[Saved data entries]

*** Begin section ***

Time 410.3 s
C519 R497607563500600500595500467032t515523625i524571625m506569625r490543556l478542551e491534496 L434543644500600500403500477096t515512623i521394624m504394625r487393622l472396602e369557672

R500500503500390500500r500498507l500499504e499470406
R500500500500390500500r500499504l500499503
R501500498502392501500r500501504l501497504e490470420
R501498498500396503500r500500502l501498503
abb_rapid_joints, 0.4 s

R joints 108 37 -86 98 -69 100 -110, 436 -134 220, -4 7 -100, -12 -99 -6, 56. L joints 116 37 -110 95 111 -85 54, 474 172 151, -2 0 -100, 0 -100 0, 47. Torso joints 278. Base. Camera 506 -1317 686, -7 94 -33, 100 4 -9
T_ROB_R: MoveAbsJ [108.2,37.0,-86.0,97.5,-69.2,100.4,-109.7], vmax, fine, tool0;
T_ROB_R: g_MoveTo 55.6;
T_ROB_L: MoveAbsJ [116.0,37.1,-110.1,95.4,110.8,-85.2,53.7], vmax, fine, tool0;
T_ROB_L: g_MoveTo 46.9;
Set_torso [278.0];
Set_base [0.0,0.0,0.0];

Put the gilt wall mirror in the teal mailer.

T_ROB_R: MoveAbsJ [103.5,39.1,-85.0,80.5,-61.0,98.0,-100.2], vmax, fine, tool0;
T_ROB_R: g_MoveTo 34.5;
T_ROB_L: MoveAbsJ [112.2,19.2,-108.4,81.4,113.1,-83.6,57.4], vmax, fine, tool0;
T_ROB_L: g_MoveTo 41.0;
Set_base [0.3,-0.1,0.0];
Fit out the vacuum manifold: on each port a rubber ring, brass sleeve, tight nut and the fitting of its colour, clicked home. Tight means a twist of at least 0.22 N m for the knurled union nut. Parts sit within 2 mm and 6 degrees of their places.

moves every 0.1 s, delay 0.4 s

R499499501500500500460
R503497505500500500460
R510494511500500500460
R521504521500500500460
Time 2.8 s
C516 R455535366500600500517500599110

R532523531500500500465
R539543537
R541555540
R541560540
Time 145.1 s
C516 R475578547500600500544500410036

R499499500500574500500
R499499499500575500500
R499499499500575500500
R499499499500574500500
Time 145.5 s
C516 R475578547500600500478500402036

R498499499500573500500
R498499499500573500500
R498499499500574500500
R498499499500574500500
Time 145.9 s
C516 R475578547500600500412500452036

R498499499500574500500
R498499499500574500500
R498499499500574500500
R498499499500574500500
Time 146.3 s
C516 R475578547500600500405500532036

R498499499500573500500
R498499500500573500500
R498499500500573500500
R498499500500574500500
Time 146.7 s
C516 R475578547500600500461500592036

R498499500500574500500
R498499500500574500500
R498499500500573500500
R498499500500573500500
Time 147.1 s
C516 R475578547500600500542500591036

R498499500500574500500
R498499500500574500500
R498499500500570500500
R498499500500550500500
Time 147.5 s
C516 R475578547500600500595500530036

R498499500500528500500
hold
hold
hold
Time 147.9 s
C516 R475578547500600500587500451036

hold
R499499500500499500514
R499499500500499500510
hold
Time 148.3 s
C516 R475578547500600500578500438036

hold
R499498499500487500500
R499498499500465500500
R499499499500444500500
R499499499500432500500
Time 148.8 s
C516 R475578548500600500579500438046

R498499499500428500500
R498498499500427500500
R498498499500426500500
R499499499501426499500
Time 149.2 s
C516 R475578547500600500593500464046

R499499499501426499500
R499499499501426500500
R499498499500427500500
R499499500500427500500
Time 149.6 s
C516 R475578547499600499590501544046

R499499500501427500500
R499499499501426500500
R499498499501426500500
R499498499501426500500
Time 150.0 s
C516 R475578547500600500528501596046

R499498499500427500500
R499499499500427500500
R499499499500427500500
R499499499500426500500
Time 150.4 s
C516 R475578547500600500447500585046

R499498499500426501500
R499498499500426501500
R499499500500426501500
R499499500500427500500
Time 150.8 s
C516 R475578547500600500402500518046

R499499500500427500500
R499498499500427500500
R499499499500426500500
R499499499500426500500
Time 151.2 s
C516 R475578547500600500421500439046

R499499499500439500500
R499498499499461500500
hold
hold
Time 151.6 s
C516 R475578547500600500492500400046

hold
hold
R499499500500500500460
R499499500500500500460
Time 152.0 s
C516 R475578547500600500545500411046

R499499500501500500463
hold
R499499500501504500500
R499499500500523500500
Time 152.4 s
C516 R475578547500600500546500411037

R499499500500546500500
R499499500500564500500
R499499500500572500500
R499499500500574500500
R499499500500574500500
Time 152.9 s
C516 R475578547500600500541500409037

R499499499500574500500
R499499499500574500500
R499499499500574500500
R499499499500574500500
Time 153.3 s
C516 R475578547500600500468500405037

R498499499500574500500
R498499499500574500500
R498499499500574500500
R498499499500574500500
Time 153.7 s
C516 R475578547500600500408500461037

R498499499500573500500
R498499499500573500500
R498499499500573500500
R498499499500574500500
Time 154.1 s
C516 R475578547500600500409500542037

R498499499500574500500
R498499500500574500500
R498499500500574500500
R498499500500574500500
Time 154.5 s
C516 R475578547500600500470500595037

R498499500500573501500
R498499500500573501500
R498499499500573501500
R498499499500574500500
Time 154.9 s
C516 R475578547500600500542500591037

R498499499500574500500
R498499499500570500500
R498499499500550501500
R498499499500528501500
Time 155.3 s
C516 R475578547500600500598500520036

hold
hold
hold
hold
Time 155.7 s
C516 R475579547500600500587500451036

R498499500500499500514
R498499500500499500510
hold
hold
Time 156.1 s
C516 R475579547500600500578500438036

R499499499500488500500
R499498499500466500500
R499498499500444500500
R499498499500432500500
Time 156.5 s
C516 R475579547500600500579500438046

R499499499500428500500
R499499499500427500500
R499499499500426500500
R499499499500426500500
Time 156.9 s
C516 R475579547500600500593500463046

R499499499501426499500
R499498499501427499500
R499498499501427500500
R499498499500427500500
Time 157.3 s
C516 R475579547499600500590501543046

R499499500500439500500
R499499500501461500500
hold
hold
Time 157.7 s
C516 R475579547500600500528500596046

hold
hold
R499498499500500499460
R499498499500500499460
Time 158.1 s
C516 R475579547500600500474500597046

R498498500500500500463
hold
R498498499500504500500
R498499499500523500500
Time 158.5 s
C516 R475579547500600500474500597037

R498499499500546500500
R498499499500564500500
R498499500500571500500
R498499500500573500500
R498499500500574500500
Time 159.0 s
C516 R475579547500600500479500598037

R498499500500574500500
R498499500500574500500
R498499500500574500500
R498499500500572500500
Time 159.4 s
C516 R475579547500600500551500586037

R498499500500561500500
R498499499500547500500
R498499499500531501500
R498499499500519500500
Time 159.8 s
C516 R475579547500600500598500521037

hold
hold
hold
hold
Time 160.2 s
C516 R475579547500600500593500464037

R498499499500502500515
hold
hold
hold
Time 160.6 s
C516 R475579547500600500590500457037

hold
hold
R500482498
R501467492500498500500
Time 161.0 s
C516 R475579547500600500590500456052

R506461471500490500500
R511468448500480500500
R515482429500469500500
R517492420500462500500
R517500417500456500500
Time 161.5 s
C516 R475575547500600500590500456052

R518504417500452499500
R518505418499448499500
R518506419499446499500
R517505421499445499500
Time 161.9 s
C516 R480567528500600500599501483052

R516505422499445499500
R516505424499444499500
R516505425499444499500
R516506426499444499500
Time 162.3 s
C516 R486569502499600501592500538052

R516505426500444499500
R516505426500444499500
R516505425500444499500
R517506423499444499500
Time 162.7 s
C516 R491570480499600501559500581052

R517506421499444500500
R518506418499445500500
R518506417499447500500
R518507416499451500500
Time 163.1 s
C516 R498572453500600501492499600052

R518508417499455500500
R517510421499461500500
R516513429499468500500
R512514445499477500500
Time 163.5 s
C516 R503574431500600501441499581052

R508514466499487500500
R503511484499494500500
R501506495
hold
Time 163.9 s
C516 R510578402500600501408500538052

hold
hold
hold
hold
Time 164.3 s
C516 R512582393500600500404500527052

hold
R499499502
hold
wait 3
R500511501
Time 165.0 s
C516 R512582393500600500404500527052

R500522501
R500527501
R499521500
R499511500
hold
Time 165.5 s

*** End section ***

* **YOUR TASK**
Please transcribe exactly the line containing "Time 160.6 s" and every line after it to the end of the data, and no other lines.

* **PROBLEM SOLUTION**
Time 160.6 s
C516 R475579547500600500590500457037

hold
hold
R500482498
R501467492500498500500
Time 161.0 s
C516 R475579547500600500590500456052

R506461471500490500500
R511468448500480500500
R515482429500469500500
R517492420500462500500
R517500417500456500500
Time 161.5 s
C516 R475575547500600500590500456052

R518504417500452499500
R518505418499448499500
R518506419499446499500
R517505421499445499500
Time 161.9 s
C516 R480567528500600500599501483052

R516505422499445499500
R516505424499444499500
R516505425499444499500
R516506426499444499500
Time 162.3 s
C516 R486569502499600501592500538052

R516505426500444499500
R516505426500444499500
R516505425500444499500
R517506423499444499500
Time 162.7 s
C516 R491570480499600501559500581052

R517506421499444500500
R518506418499445500500
R518506417499447500500
R518507416499451500500
Time 163.1 s
C516 R498572453500600501492499600052

R518508417499455500500
R517510421499461500500
R516513429499468500500
R512514445499477500500
Time 163.5 s
C516 R503574431500600501441499581052

R508514466499487500500
R503511484499494500500
R501506495
hold
Time 163.9 s
C516 R510578402500600501408500538052

hold
hold
hold
hold
Time 164.3 s
C516 R512582393500600500404500527052

hold
R499499502
hold
wait 3
R500511501
Time 165.0 s
C516 R512582393500600500404500527052

R500522501
R500527501
R499521500
R499511500
hold
Time 165.5 s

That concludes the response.